Far-reaching effects

Sessions will be able to determine not only the policies that affect outward-directed agency activities but agencies’ internal operations as well, from how departments set priorities to how federal employees are treated. To the latter point, Sessions could issue guidance resurrecting the language of the draft religious liberty executive order leaked in February, which suggested that federal employers should proactively protect employees acting on religious belief in the workplace. Presumably, such guidance could protect behavior such as refusing to use correct pronouns or proselytizing on anti-LGBT topics, regardless of the effects on co-workers and recipients of government services.

Sessions’ guidance could change people’s rights at the local level—both in federal-local interactions and in setting policy for federal grantees operating at the local level. Federal grantees from health clinics to adoption agencies could be specifically licensed to discriminate. A woman seeking care after an assault, for example, could be denied emergency contraception and a same-sex couple could be rejected as foster parents. Although some people could travel or move to obtain services in some situations, many would simply lose access to critical services in addition to suffering dignitary harm.

Guidance issued by the attorney general could also make it possible to discriminate even in the most urgent circumstances. Following reports of discrimination after Hurricane Katrina, the DOJ, along with the Department of Homeland Security, HUD, HHS, and the Department of Transportation, issued guidance to eliminate biased practices in health care. Conversely, guidance could be used to effectively license discrimination on the basis of religious belief when it comes to the provision of services.

Depending on how Sessions interprets RFRA and what instructions he gives agencies about exemptions from following the law based on religious belief, he could expand the statute’s application to corporations and businesses even further. Exempting private businesses and organizations that assert religious affiliations, as well as federal grantees, from complying with federal laws that impose costs, as with the leaked rule rolling back the contraceptive mandate, would give these organizations and businesses an unfair competitive advantage as well as resulting in thousands of people losing critical health coverage—to name a few negative outcomes.

The path ahead

Far from an improvement over the February draft religious liberty executive order, the executive order that President Trump signed in May has given the administration cover for its attack on civil rights. Sessions can erode individual rights perhaps even more effectively than the president could have with a sweeping pronouncement by issuing targeted formal instructions to agencies.

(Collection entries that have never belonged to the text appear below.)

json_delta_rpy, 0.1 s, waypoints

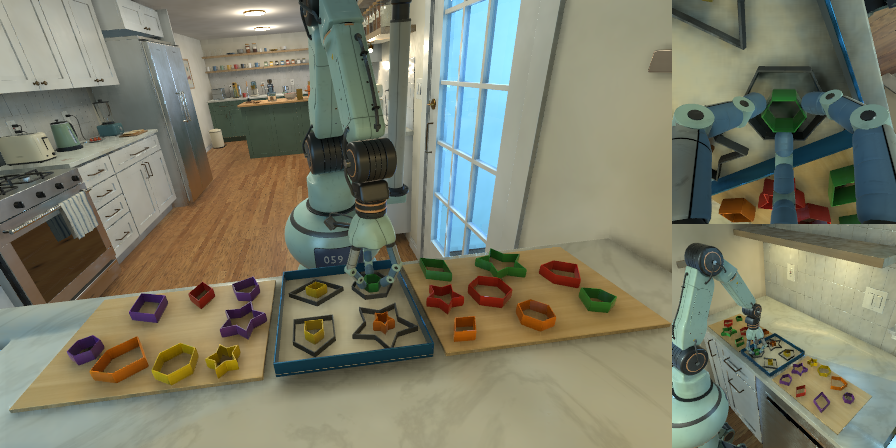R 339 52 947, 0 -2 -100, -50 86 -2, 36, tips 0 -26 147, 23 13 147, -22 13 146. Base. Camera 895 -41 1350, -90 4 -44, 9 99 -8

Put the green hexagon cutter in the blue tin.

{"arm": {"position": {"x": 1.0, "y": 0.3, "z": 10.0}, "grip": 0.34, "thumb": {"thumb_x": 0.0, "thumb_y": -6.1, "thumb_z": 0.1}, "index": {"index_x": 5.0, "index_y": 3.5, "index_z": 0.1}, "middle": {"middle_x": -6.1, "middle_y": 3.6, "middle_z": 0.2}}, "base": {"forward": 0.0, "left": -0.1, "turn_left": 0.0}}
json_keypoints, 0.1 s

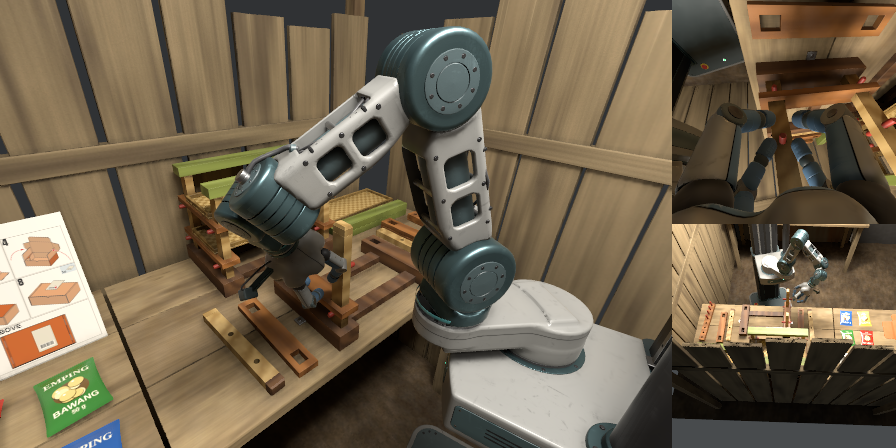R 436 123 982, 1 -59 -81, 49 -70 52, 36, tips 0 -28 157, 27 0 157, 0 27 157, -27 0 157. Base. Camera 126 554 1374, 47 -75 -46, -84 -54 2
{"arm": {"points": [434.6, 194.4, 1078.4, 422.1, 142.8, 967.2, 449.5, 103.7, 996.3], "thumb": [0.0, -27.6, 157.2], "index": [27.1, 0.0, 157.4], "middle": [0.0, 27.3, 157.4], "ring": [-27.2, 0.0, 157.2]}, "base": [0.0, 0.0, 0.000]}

Agency by agency, program by program, Sessions can erode fundamental protections for women and LGBT people, among others, and instate new religious exemptions allowing billions of taxpayer dollars to be used to discriminate. Moreover, Sessions has the power to issue guidance reaching well beyond federal agencies to any beneficiaries of federal funding and to the state and local levels.

Delegating guidance responsibility to Sessions is also a clever legal maneuver. Sessions’ work will be far harder to challenge and more taxing to undo, as each piece of guidance must either be challenged in court or be rescinded by a subsequent administration. In the meantime, hundreds of thousands of individuals, from single women to children awaiting adoption, will be under constant threat of losing their rights to live and work free of discrimination.

Rebecca Buckwalter-Poza is a fellow at the Center for American Progress. Sharita Gruberg is the associate director of the LGBT Research and Communications Project at the Center. 

* Correction, July 31, 2017: This column has been updated to reflect the fact that the “Promoting Religious Liberty and Free Speech” executive order was signed in May.